Возможно, вторгался в сферы запрещенного, но не был скован великими знаниями последствий. Разве преступление спасти чью-то жизнь? Особенно если речь о самом дорогом во всем мире человеке.
– Ну что ж… друг. Если ты не желаешь помочь… Я сделал все сам. Я связал наши жизни, – вскоре выдохнул Раджед, возвращая свиток на прежнее место. Он помнил легкое покалывание под пальцами и едва ощутимое жжение в груди, словно что-то вынимали из нее. Но становилось почему-то легче и спокойнее, словно исчез тяжелый камень, лежащий на сердце.
– Ты уничтожил свое бессмертие, – раздался мрачный голос за спиной. – Теперь твой срок не длиннее человеческого.

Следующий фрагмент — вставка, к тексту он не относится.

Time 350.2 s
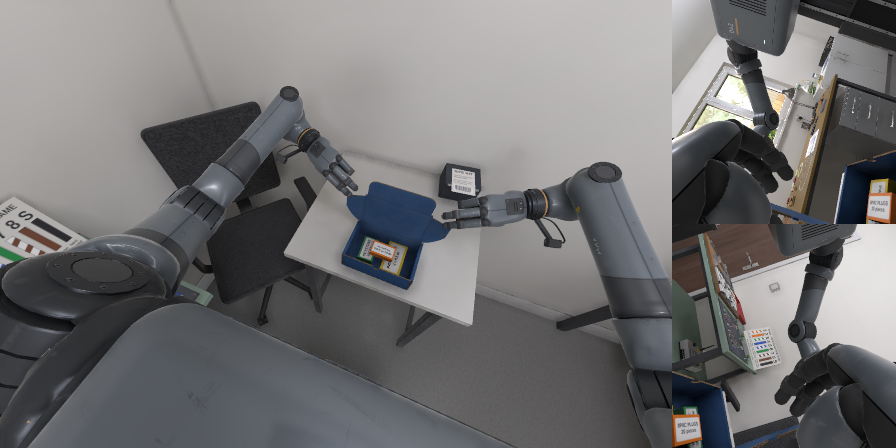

По небу плыли рваными клоками темные тучи, над краем горизонта кровоточащей раной высвечивалась полоса рассвета. Страж Вселенной вернулся в самый глухой час ночи. И все же даже в окутывавшей башню внешней тьме что-то светилось в сердце чародея переливами настоящего самоцвета.
– Я умру вместе с ней, если не удастся продлить ее жизнь. Я отдаю ей свое бессмертие, – спокойно отозвался Раджед, не замечая, что улыбается. Так же, как София в библиотеке, когда сообщила ужасную правду. Улыбаться на пороге гибели, уходить вдвоем в иное бытие навечно связанными незримой нитью – не это ли неисчерпаемое счастье? В лучшем ли мире, в ином перерождении, но они бы уже навсегда остались вместе.
– А ведь она просила жить за нее, – отвлек Сумеречный Эльф. Его профиль угольным силуэтом вырисовывался на кобальтовом фоне окна, распятого рамой.
– Без нее это не жизнь. Но я спасу Эйлис. Обязан! Поможешь ты или нет, но я спасу свой мир и Софию.
Раджед улыбался. Сумеречный Эльф смиренно кивнул, словно именно такого ответа и ожидал. Он подошел к чародею и молча оставил на раскрытой ладони друга крупный лепесток белой розы. Затем отошел, умоляюще сложив ладони, но не объяснил своих странных жестов и вновь канул в неизвестность осенним туманом. Непостижимая игра Стража не заканчивалась, он не предавал. Не хотелось верить, что лучший друг приносил их в жертву ради спасения мира.
– Я буду бороться! – уверенно твердил Раджед, и собственный голос эхом сотни раз повторился в голове, пока первые лучи рассвета не коснулись зубцов далекой гряды.
Пробудилась София, вышла пошатываясь, зябко укрываясь шалью-паутинкой. «Домой тебе надо, домой… Но как, если ты связала себя с Эйлисом?» – сокрушался Раджед, безмолвно приближаясь к ней. Наступал еще один день, еще энное количество часов в ожидании атаки. Неопределенность подтачивала нервы, словно гигантский змей, что разрушает колонны, поддерживающие мироздание.
– Доброе утро, мой Сурадж.
София стояла, прислонившись к дверному косяку. Волосы ее разметались по плечам, и не совсем аккуратно колыхались смятые складки платья.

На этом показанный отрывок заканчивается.